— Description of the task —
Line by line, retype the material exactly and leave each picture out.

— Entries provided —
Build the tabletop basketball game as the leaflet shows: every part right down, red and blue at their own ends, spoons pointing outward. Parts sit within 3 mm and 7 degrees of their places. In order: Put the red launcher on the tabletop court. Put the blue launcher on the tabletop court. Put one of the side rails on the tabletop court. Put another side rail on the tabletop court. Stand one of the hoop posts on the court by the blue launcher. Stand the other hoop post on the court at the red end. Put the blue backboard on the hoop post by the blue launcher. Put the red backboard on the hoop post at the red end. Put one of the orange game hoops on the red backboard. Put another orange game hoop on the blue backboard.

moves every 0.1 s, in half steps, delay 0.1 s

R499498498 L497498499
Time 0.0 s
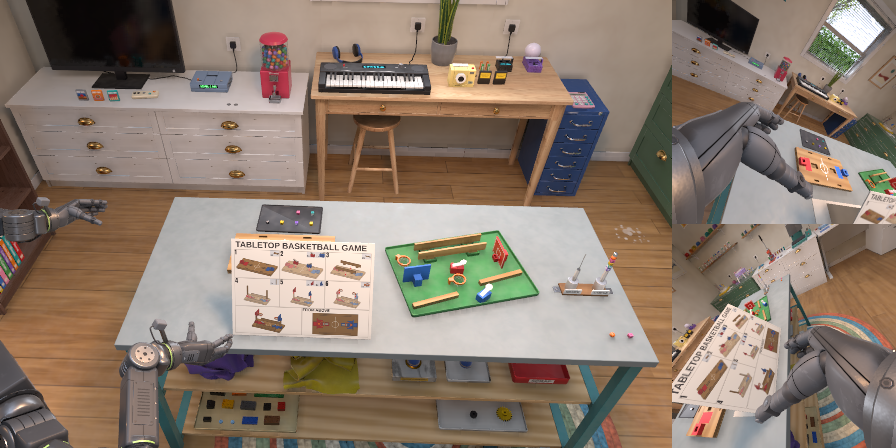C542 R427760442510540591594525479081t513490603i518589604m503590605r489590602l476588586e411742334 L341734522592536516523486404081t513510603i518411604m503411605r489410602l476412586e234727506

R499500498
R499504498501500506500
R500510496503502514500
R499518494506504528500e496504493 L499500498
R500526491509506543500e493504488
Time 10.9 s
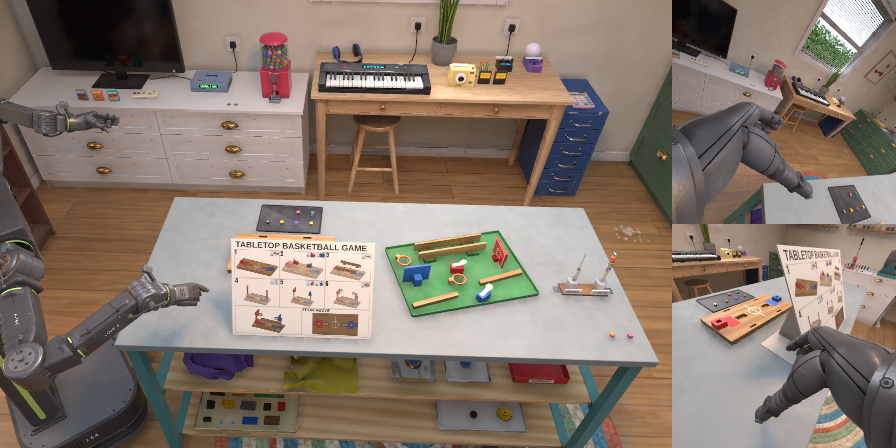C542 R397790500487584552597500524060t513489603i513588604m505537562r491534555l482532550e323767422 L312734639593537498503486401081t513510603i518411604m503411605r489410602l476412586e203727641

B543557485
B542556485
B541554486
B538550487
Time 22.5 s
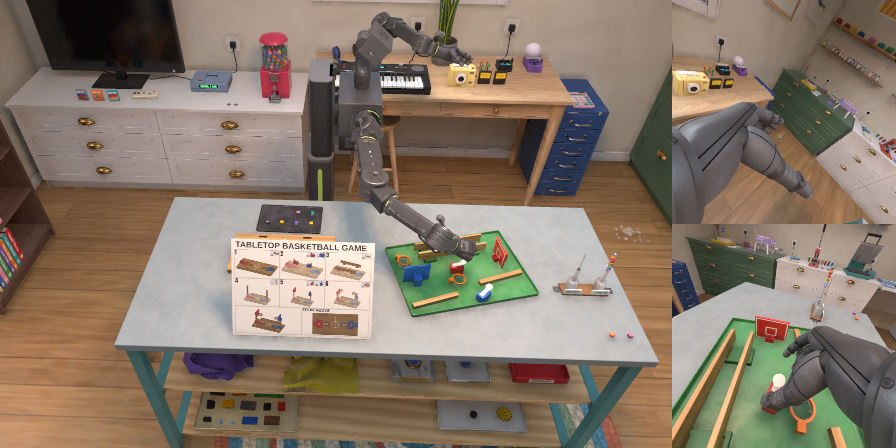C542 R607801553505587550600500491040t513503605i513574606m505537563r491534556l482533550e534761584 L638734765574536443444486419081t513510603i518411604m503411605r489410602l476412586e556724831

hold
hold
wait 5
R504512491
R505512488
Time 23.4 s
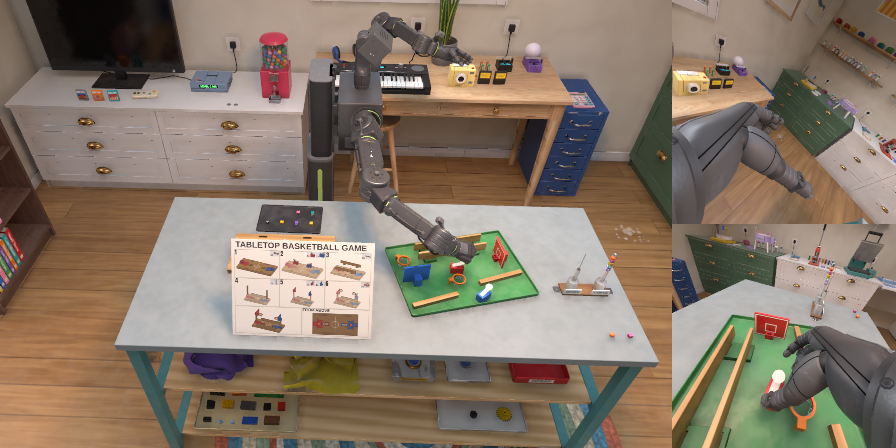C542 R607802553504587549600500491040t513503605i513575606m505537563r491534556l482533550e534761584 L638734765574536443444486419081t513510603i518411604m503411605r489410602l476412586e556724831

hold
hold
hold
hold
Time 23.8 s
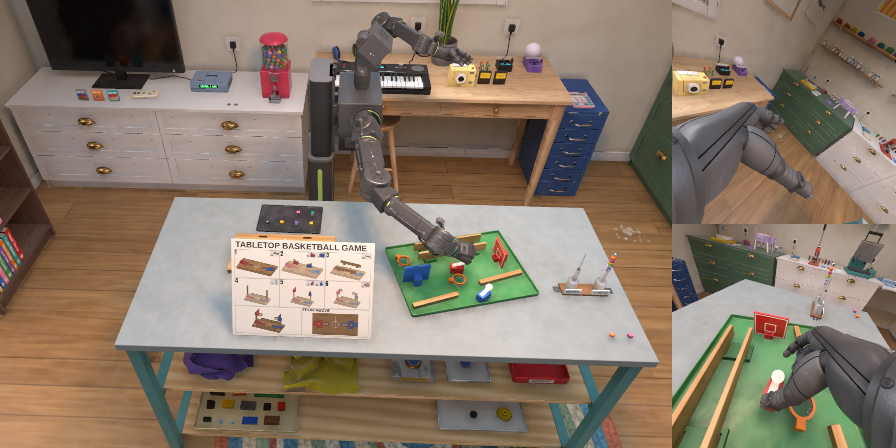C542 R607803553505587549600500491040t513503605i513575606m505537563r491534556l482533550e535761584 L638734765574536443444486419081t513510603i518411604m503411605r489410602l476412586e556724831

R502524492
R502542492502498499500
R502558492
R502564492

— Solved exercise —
Build the tabletop basketball game as the leaflet shows: every part right down, red and blue at their own ends, spoons pointing outward. Parts sit within 3 mm and 7 degrees of their places. In order: Put the red launcher on the tabletop court. Put the blue launcher on the tabletop court. Put one of the side rails on the tabletop court. Put another side rail on the tabletop court. Stand one of the hoop posts on the court by the blue launcher. Stand the other hoop post on the court at the red end. Put the blue backboard on the hoop post by the blue launcher. Put the red backboard on the hoop post at the red end. Put one of the orange game hoops on the red backboard. Put another orange game hoop on the blue backboard.

moves every 0.1 s, in half steps, delay 0.1 s

R499498498 L497498499
Time 0.0 s
C542 R427760442510540591594525479081t513490603i518589604m503590605r489590602l476588586e411742334 L341734522592536516523486404081t513510603i518411604m503411605r489410602l476412586e234727506

R499500498
R499504498501500506500
R500510496503502514500
R499518494506504528500e496504493 L499500498
R500526491509506543500e493504488
Time 10.9 s
C542 R397790500487584552597500524060t513489603i513588604m505537562r491534555l482532550e323767422 L312734639593537498503486401081t513510603i518411604m503411605r489410602l476412586e203727641

B543557485
B542556485
B541554486
B538550487
Time 22.5 s
C542 R607801553505587550600500491040t513503605i513574606m505537563r491534556l482533550e534761584 L638734765574536443444486419081t513510603i518411604m503411605r489410602l476412586e556724831

hold
hold
wait 5
R504512491
R505512488
Time 23.4 s
C542 R607802553504587549600500491040t513503605i513575606m505537563r491534556l482533550e534761584 L638734765574536443444486419081t513510603i518411604m503411605r489410602l476412586e556724831

hold
hold
hold
hold
Time 23.8 s
C542 R607803553505587549600500491040t513503605i513575606m505537563r491534556l482533550e535761584 L638734765574536443444486419081t513510603i518411604m503411605r489410602l476412586e556724831

R502524492
R502542492502498499500
R502558492
R502564492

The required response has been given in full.